A prisão do general é o ápice da mudança de qualidade da crise de alta intensidade, que vem desde a inquisição medievalista encetada pela república de Curitiba. Amparada no golpe “parlamentar” contra o mandato da Presidenta Dilma Rousseff, a inquisição da República de Curitiba reforçou a extrema direita, já globalmente estimulada nas redes sociais, e acentuou a dissolução da democracia liberal, já cercada de mais desigualdades e de mais consumo suntuário: os pequenos “mussolinis” espirituais que adormeciam na periferia das grades fortunas do mundo, então, vieram furiosamente à tona!

Neste mesmo dia de 14 de dezembro, o presidente Javier Milei, no Festival Juvenil “Fratelli D’Itália”, conclave da extrema direita italiana juvenil, agradecia à Presidente do Conselho de Ministros Giorgia Meloni, pelo honroso convite que recebera. No seu discurso dizia o seguinte: que não lhe importa “un rábano” (“não estou nem aí”) a opinião dos políticos e que “escutar os políticos é o mesmo que ficar de costas para os cidadãos”.

Javier Milei foi mais longe: que “nunca se deve negar as próprias ideias para conseguir votos” e que a única forma de “combater o mal organizado” (o inimigo) é com o “bem organizado” (o partido, para ele, uma “parte” carismática) e, finalmente, que “diferente da economia”, a política (burguesa tradicional) é “jogo de soma zero”.

Estes argumentos de Javier Milei, guardadas as suas especificidades históricas, hoje tem – para a direita fascista subversiva da democracia liberal – o mesmo peso que tiveram, na época áurea da luta pelo socialismo de caráter marxista, os discursos revolucionários da esquerda contra a “democracia burguesa.”

A velha cantilena fascista, todavia, eivada de um libertarismo pós-moderno, vem para fazer política em alto estilo e, igualmente, para negar a política que, para Javier Milei, sempre resulta em “soma zero”. Por isso, ao afirmar que a economia deve quebrar o que resta da política liberal, ele promove o apocalipse da democracia política num país culto, como a Argentina, derrotando a cultura como indicativo civilizatório, que não se vincula necessariamente ao humanismo burguês.
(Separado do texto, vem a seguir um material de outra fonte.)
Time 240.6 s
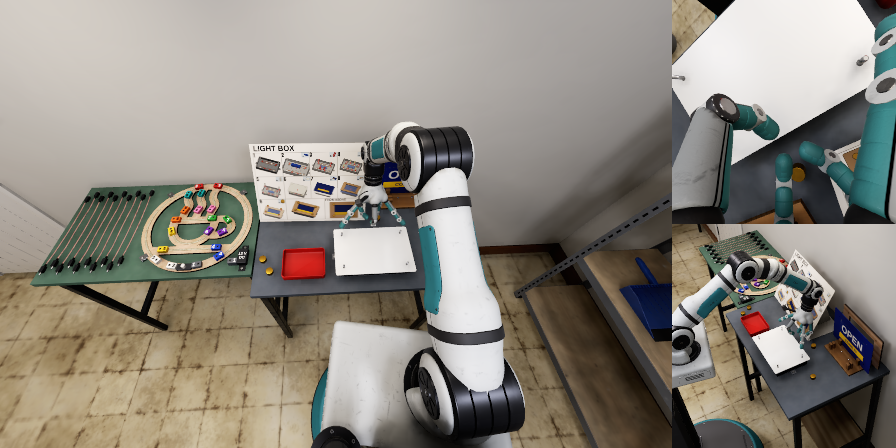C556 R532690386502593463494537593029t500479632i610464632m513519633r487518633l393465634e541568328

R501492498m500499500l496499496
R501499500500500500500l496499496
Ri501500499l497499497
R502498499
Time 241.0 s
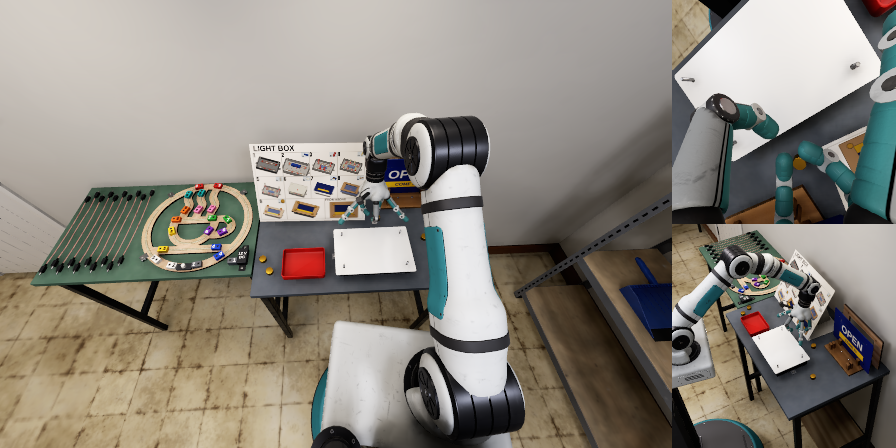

E que tudo, como sempre, é soprado pelos interesses mais comezinhos que estão em disputa, num terreno chamado frequentemente de luta de classes.
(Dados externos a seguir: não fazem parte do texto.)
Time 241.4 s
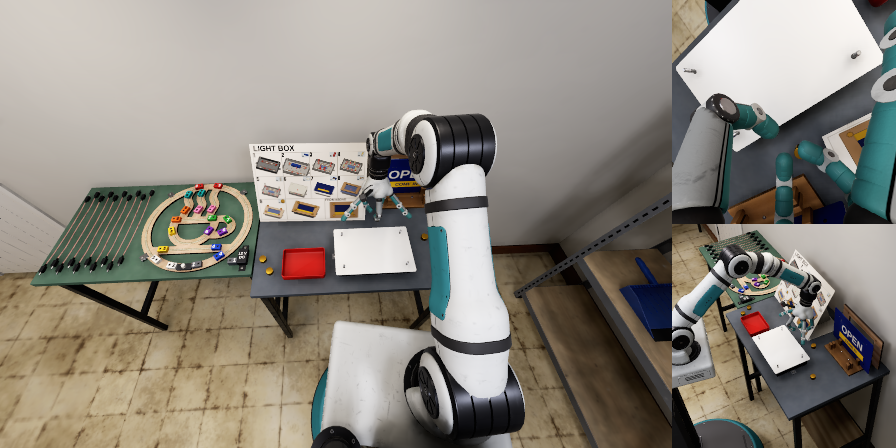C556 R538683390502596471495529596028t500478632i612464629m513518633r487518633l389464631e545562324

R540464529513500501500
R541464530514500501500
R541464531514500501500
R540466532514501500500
A finalidade mais evidente da ação canina de Javier Milei, que sempre se diz cretinamente um “não político”, é fazer, através do Estado (por ele falseado como “não” político) a uniformização da opinião para criminalizar qualquer política divergente. É um fascismo amparado na socialização da demência, que se transforma em morbidez popular, ativada de forma geometricamente progressiva pelas redes sociais.

Javier Milei é o Coronel Tejero da pós-modernidade, com uma diferença substancial: seu discurso capta corações e mentes das bases da revolução socialista, que estão em movimento declinante. Resistir é também reformar as instituições democráticas para devolver à maioria do povo as esperanças numa vida melhor, mais livre, mais aberta e pautada pela igualdade.

*Tarso Genro foi governador do estado do Rio Grande do Sul, prefeito de Porto Alegre, ministro da Justiça, ministro da Educação e ministro das Relações Institucionais do Brasil. Autor, entre outros livros, de Utopia possível (Artes & Ofícios).